1. I can manage my weight; I may get a little overweight but I'll never get really fat; that is impossible.

2. I doesn't matter if I drink too much, eat what I like and smoke cigarettes;  Alcohol, food and cigarettes calm me down and make me feel better.

3. I am unloveable; I am always attracted to men who don't feel the same way about me.

4. I will never have an "only child"; It is just not right, it isn't normal.

5. I am ambitious; I will have an amazing career and be well known for my professional ability.

6. I am not an exercise fanatic; Sometimes, I throw myself into exercise but I can just as easily choose to be a sloth.

7. I am different; I will never turn out like my mother or father. They are so different to how I imagine myself in the future.

8. I am creative; I am and always will be creative and have this as part of my life. I love performing, I take awesome photographs, I make my own clothes, I will be amazing.

9. I am a city girl; I grew up in a small country town. I never want to live in the country, it is so boring.

10. I will always feel scared and worthless; On the outside, I am confident but underneath this is who I really am.

Twenties and fifties
10 things I know in my fifties

1. I have a healthy attitude to food and exercise and can stay a healthy weight. But it wasn't always so. I was obese when I was at my heaviest. I have lost 36kg since my fattest stage. Now I know I need be mindful and pay attention to the connection between food and exercise and weight.

2. Self soothing with alcohol, food and cigarettes makes me feel worse in the long run. From an emotional over-eater and drinker, I have only recently realised that a walk or meditation is so much more long lasting (and healthier) though I still break out from time to time when I feel overwhelmed.

3. My husband is my best friend; he is generous and loving, (as well as annoying and frustrating) but we share similar interests and care passionately (mostly) about the same things. This is what counts in a relationship.

4. I had one child because I thought a career was more important to me. Many people wished we had more children. I had serious regrets about this in my forties and only recently forgave myself for my choice. I have a wonderful (twenty-two year old) son. I cherish him dearly.

5. My career path took several unexpected turns. I didn't end up heading a government department as I imagined but rather ran a successful business with my husband. We lived together, worked together and often disagreed together and (yes we did) survive together.

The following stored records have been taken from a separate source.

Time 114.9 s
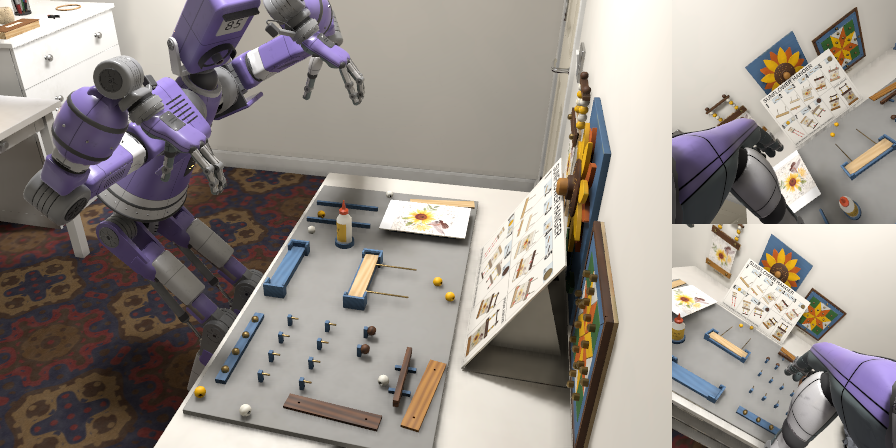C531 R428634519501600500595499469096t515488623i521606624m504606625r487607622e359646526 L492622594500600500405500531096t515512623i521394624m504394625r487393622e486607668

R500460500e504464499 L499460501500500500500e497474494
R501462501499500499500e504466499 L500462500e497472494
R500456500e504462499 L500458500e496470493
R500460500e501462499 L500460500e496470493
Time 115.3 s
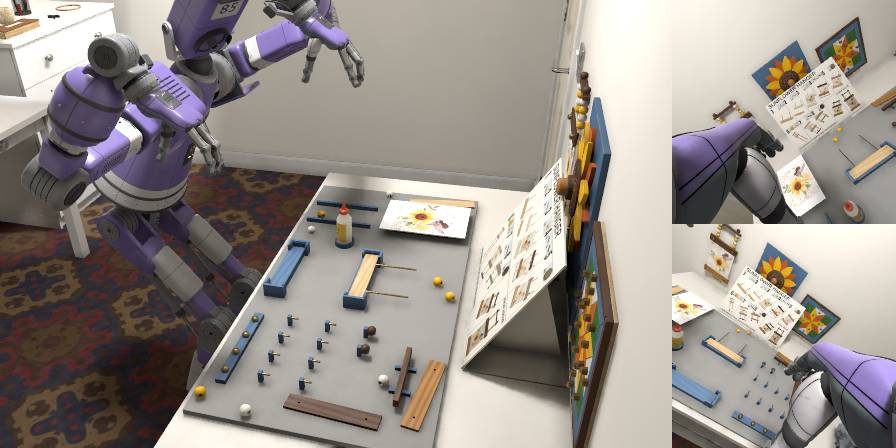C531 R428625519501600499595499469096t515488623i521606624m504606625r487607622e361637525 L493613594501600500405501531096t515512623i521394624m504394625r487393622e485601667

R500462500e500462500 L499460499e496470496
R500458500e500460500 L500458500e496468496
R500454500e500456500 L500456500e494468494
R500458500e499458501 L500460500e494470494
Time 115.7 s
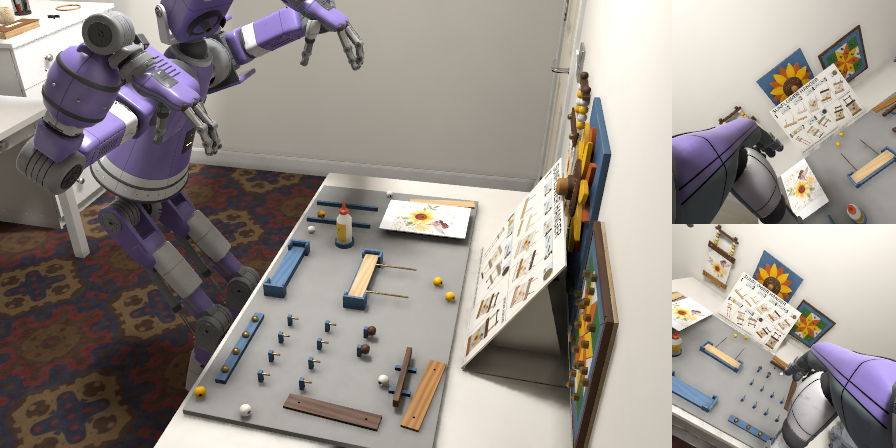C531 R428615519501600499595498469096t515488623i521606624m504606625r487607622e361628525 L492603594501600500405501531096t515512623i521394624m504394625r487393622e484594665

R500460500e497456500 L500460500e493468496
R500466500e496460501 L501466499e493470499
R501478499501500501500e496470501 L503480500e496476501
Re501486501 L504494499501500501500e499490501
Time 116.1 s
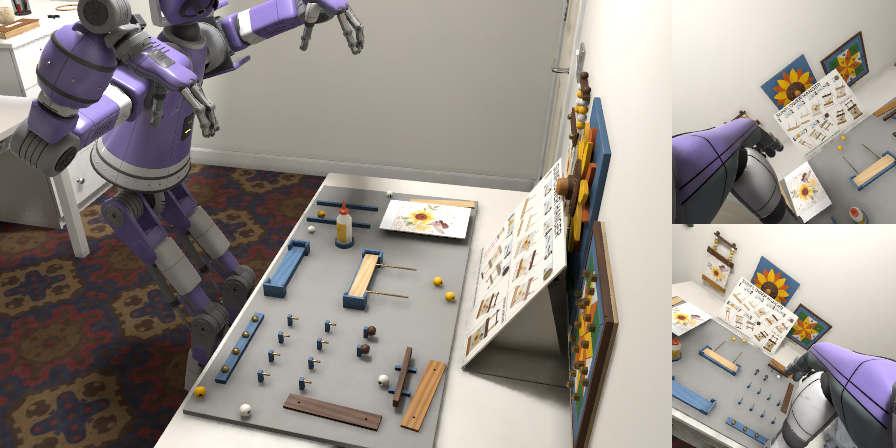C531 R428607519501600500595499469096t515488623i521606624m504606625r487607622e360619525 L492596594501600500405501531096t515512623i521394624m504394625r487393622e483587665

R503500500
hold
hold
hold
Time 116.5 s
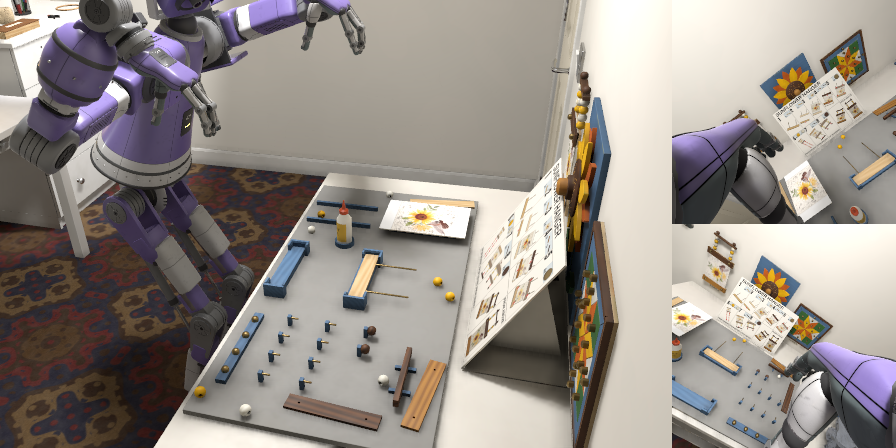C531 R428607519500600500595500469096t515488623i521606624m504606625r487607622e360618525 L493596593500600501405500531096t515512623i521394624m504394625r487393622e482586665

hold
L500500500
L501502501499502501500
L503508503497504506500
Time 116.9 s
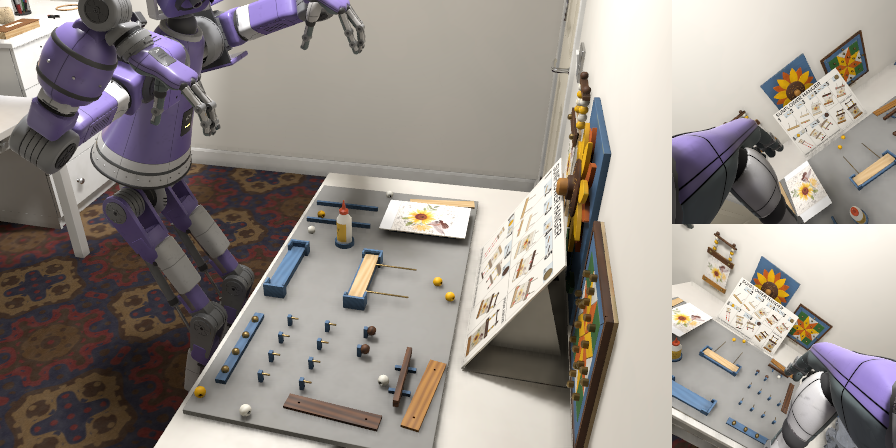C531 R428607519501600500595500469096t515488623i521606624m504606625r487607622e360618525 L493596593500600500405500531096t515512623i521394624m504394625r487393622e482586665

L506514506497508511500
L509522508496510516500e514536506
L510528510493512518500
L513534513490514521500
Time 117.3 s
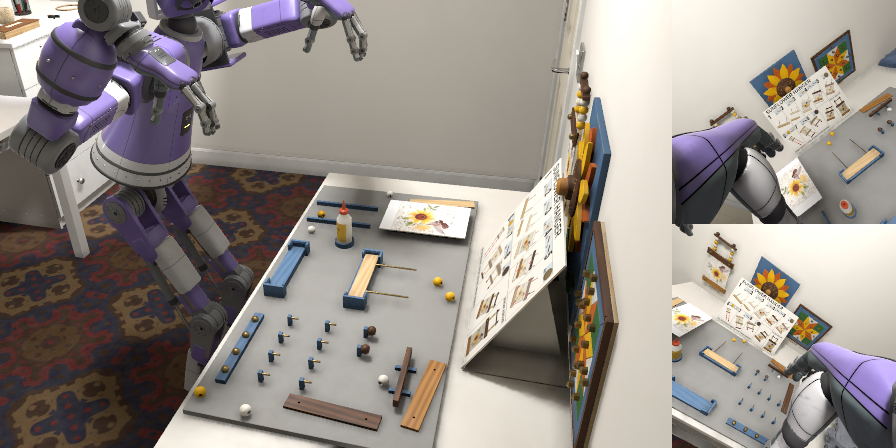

6. I love exercise. Now I can't imagine a day without doing some strenuous activity. I love the feeling when I have worked out. About 5 years ago, a walk around the block felt too strenuous.

7. I have my mother's and father's best and worst characteristics and I am working on making the most of the best and the least of the worst..I love them both but still pull myself up hard when I hear myself speak or see myself behave like one of them.

8. I am creative but I have to make time to ensure I don't let it slip into the background. I love making art and photography. It is too easy for me to undervalue my creativity and let it slip.

9. My heart is in the country and this is where I feel most alive. I love country music. I am at peace when surrounded by nature. I yearn for a life where I can have the best of the country and the city where I live.

10. I am worthy, loveable and significant. Five years ago, I did the Hoffman Process and completely re-engineered my feelings of self worth. I moved from being an angry and unhappy critic to a (mostly) loving and (mostly) forgiving woman. My dips into self regret and misery are spaced further and further apart.. Hooray!